-Re: When replication is stopped, .oldlogs is never cleaned
Jean-Daniel Cryans 2013-02-27, 00:23
On Tue, Feb 26, 2013 at 1:03 PM, Dave Latham <[EMAIL PROTECTED]> wrote:
> Thanks for the info, JD.
> My impression was that stop_replication was a fail safe where you can hit
> it if things are going badly and though you had no guarantees about data
> replicating afterward, that the cluster would still function normally from
> a single cluster's perspective. If instead it's only safe to use it for a
> short time, perhaps some better description of the effects of
> stop_replication would be good to add to the documentation.
> We had actually run stop_replication from a previous experiment and the
> znode was still set to false, so when we put the configuration back in
> place it just started up in "stopped" mode and immediately stopped cleaning
> the .oldlogs.
> The ReplicationLogCleaner has additional logic that looks to me like if the
> .logs are referenced by any of the replicationstate in ZK it would prevent
> those logs from being cleaned. It seems to me that if the logs are not
> referenced by anything in ZK that there's no point keeping them around
> while replication is stopped either. What do you think of removing the
> first check that prevents any logs from being cleaned while replication is
> stopped, and relying on the rest of the logic to keep them around?
Well the rest of the logic is part of the replication code, so
logically I think it needs to be disabled too if you kill replication.
It leaves us with the choice of keeping the logs around or not. If you
think the former is dangerous then we should do the latter.

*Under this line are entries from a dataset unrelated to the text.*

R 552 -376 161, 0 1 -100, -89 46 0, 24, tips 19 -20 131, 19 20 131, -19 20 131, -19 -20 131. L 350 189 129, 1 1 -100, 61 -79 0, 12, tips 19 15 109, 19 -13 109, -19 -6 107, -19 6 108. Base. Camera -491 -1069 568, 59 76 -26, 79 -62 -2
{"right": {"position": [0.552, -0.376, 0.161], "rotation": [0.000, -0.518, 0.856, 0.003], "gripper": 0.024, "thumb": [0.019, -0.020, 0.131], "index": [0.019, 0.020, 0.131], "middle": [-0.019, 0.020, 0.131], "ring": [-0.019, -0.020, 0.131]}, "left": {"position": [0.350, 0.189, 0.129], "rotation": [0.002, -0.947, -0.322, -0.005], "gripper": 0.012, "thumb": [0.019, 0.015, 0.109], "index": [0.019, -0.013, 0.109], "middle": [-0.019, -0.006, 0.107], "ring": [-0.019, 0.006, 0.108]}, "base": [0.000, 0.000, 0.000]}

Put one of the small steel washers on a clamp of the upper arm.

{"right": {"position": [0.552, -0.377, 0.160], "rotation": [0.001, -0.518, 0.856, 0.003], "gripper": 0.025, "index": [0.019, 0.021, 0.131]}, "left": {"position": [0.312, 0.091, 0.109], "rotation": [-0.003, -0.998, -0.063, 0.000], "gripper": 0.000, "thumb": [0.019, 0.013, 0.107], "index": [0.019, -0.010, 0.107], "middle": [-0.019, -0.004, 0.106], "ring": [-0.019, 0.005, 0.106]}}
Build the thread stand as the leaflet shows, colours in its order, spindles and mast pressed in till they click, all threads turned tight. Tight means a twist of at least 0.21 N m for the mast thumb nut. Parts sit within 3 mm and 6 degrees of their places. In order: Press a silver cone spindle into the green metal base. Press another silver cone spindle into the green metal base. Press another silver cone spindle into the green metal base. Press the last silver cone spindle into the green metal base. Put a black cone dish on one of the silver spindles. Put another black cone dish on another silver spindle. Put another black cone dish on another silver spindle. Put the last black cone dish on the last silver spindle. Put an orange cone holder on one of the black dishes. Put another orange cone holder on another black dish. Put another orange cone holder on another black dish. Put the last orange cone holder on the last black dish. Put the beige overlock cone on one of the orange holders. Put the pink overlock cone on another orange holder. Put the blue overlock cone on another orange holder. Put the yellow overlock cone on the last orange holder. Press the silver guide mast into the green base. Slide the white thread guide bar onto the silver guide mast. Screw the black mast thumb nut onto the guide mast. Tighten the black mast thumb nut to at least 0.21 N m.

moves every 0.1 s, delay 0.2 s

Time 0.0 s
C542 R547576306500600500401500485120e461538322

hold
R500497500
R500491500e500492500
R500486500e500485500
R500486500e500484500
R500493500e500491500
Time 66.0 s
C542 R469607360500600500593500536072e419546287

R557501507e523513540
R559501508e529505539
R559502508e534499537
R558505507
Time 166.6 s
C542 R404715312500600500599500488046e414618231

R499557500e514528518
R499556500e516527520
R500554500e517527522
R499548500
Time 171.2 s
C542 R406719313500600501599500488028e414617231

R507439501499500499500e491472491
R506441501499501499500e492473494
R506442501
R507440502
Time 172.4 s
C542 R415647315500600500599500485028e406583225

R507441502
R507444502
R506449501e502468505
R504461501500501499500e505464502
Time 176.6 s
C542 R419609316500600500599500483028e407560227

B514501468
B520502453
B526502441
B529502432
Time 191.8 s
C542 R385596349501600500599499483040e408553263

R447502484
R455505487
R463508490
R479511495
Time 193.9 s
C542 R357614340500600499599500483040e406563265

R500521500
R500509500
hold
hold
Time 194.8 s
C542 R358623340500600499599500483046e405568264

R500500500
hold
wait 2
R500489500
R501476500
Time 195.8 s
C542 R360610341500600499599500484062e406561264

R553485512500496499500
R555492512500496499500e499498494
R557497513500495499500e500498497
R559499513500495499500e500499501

> On Tue, Feb 26, 2013 at 12:53 PM, Jean-Daniel Cryans <[EMAIL PROTECTED]>wrote:
>> The stop_replication command is really a way to kill it, not a way to
>> stop it. My bad for naming it like that. It should only be used if
>> you're having problems and need to stop all replication activities
>> from happening. It is dirty by nature.

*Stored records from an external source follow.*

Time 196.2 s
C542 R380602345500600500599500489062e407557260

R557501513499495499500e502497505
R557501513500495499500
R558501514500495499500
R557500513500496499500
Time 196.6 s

>> It won't clean the logs since you may want to restart replication
>> after killing it. One could make the point that since killing
>> replication is dirty you don't need keep the logs around which would
>> be fair. But to me you should never have to stay on stop_replication
>> more than a few minutes, either you'll continue replicating, you drop
>> the peer, or you disable that peer.
>> FWIW setting hbase.replication to true with no peers should achieve
>> what you want, no need to call stop_replication.
>> On Tue, Feb 26, 2013 at 3:25 PM, Dave Latham <[EMAIL PROTECTED]> wrote:
>> > We have been preparing to enable replication between two large clusters.
>> > For the past couple of weeks, replication has been enabled via
>> > hbase-site.xml, but the replication state has been false (set false by
>> > issuing a stop_replication command).
>> > The master is no longer cleaning any logs from /hbase/.oldlogs It
>> > 2MM+ logs using 140TB of data before we noticed that the hbase master
>> > was growing (about 2GB in use by the LogCleaner form the FileStatus
>> > of this directory). Looking at ReplicationLogCleaner the first check it
>> > makes is that if replication is stopped, then it prevents all logs from
>> > being cleaned which can lead to the master going OOM or HDFS running out
>> > space. I would have expected once replication is stopped that it would
>> > allow logs to be cleaned and expired.
>> > Looking through JIRAs, I suspect this is the cause of
>> > https://issues.apache.org/jira/browse/HBASE-3489
>> > I believe our fix will be to start_replication with no peers enabled,
>> but I
>> > think the ReplicationLogCleaner should be changed. Anyone else care to
>> > weigh in with an opinion? (JD?)
>> > There's also some discussion about the "kill switch" that may be relevant
>> > here:
>> > https://issues.apache.org/jira/browse/HBASE-5222
>> > Dave